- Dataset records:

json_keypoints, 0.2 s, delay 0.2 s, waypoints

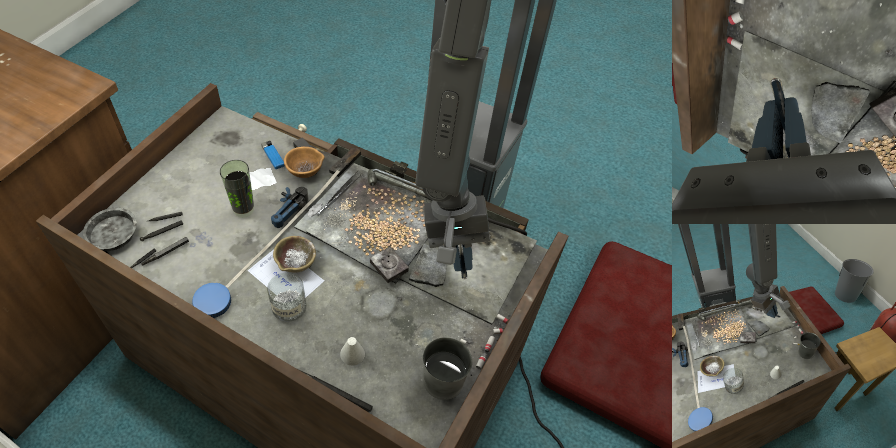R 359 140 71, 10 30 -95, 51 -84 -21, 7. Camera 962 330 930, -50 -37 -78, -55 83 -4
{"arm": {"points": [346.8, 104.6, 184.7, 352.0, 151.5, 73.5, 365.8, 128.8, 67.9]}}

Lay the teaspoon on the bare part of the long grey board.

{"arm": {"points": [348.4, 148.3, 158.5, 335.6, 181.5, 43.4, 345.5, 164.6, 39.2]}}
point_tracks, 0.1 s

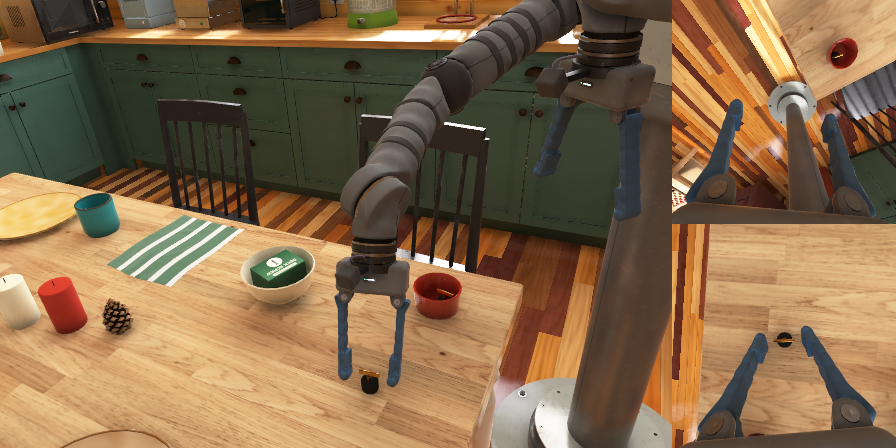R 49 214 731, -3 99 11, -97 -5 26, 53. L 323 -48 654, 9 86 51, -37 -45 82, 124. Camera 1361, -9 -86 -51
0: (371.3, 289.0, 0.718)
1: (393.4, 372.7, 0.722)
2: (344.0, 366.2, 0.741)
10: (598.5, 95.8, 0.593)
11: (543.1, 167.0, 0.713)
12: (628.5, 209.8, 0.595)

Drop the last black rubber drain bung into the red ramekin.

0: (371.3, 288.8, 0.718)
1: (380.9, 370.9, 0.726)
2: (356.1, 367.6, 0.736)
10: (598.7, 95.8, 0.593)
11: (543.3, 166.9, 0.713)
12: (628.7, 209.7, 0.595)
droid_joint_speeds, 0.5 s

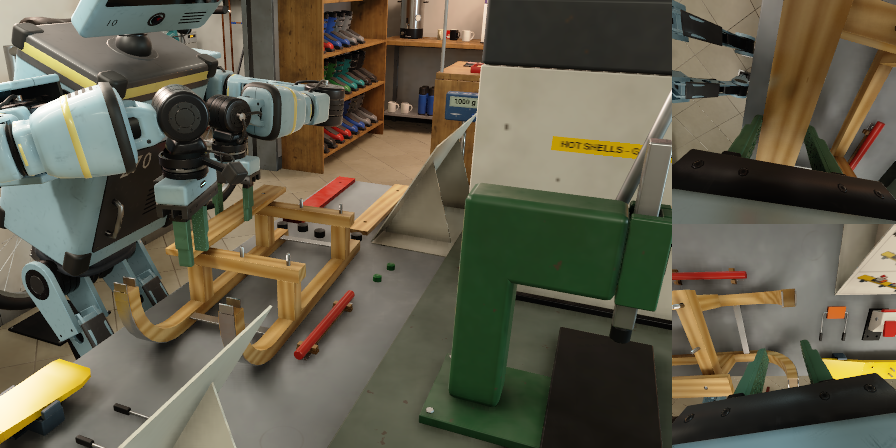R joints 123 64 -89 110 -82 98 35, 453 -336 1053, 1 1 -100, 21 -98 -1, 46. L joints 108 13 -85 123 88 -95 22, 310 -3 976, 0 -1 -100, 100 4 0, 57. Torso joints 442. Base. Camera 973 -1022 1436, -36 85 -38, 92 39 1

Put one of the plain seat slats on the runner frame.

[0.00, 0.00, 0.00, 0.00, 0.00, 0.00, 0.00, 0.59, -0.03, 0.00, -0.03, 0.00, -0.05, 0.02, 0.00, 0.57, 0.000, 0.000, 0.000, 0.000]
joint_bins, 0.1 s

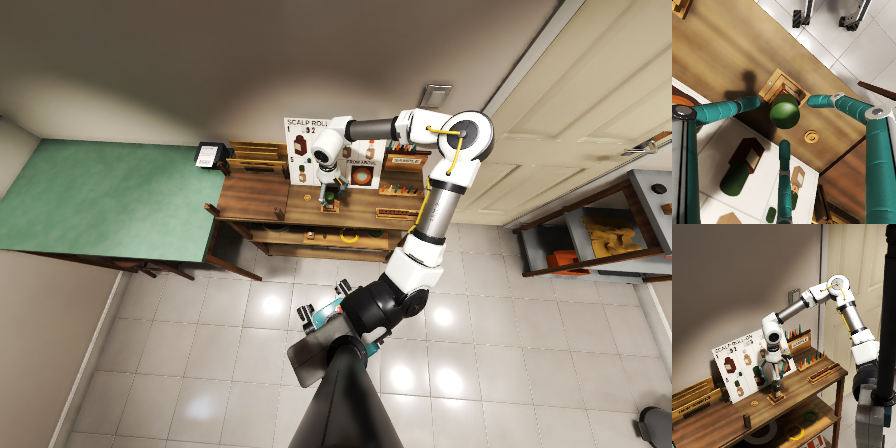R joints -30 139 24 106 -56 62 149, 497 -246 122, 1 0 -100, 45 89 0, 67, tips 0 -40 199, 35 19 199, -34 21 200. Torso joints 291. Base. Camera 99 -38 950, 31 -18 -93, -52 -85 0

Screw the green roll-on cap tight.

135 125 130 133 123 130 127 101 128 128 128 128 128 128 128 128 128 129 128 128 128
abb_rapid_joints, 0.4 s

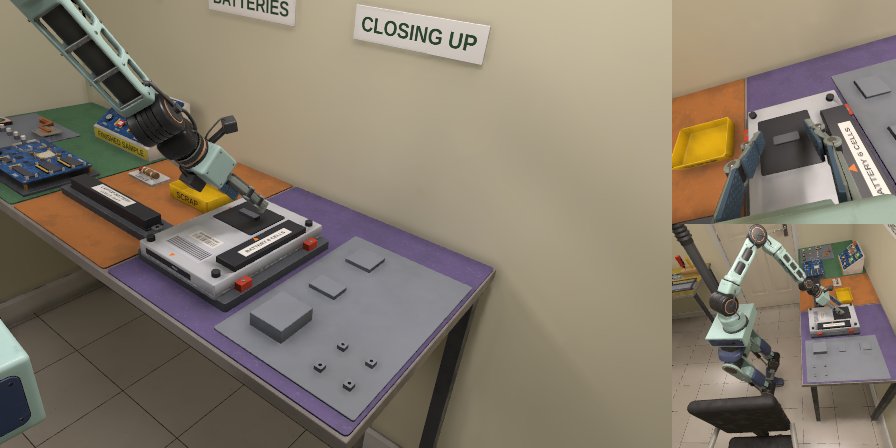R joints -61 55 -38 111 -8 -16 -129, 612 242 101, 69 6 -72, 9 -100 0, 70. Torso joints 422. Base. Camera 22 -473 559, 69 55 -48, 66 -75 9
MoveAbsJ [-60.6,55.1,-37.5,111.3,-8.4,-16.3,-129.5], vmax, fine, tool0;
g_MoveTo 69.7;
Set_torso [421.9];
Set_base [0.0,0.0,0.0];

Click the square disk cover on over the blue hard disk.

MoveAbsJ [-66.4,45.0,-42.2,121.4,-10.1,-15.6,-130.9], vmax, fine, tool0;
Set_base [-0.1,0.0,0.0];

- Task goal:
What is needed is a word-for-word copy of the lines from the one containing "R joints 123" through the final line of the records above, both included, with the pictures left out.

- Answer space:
R joints 123 64 -89 110 -82 98 35, 453 -336 1053, 1 1 -100, 21 -98 -1, 46. L joints 108 13 -85 123 88 -95 22, 310 -3 976, 0 -1 -100, 100 4 0, 57. Torso joints 442. Base. Camera 973 -1022 1436, -36 85 -38, 92 39 1

Put one of the plain seat slats on the runner frame.

[0.00, 0.00, 0.00, 0.00, 0.00, 0.00, 0.00, 0.59, -0.03, 0.00, -0.03, 0.00, -0.05, 0.02, 0.00, 0.57, 0.000, 0.000, 0.000, 0.000]
joint_bins, 0.1 s

R joints -30 139 24 106 -56 62 149, 497 -246 122, 1 0 -100, 45 89 0, 67, tips 0 -40 199, 35 19 199, -34 21 200. Torso joints 291. Base. Camera 99 -38 950, 31 -18 -93, -52 -85 0

Screw the green roll-on cap tight.

135 125 130 133 123 130 127 101 128 128 128 128 128 128 128 128 128 129 128 128 128
abb_rapid_joints, 0.4 s

R joints -61 55 -38 111 -8 -16 -129, 612 242 101, 69 6 -72, 9 -100 0, 70. Torso joints 422. Base. Camera 22 -473 559, 69 55 -48, 66 -75 9
MoveAbsJ [-60.6,55.1,-37.5,111.3,-8.4,-16.3,-129.5], vmax, fine, tool0;
g_MoveTo 69.7;
Set_torso [421.9];
Set_base [0.0,0.0,0.0];

Click the square disk cover on over the blue hard disk.

MoveAbsJ [-66.4,45.0,-42.2,121.4,-10.1,-15.6,-130.9], vmax, fine, tool0;
Set_base [-0.1,0.0,0.0];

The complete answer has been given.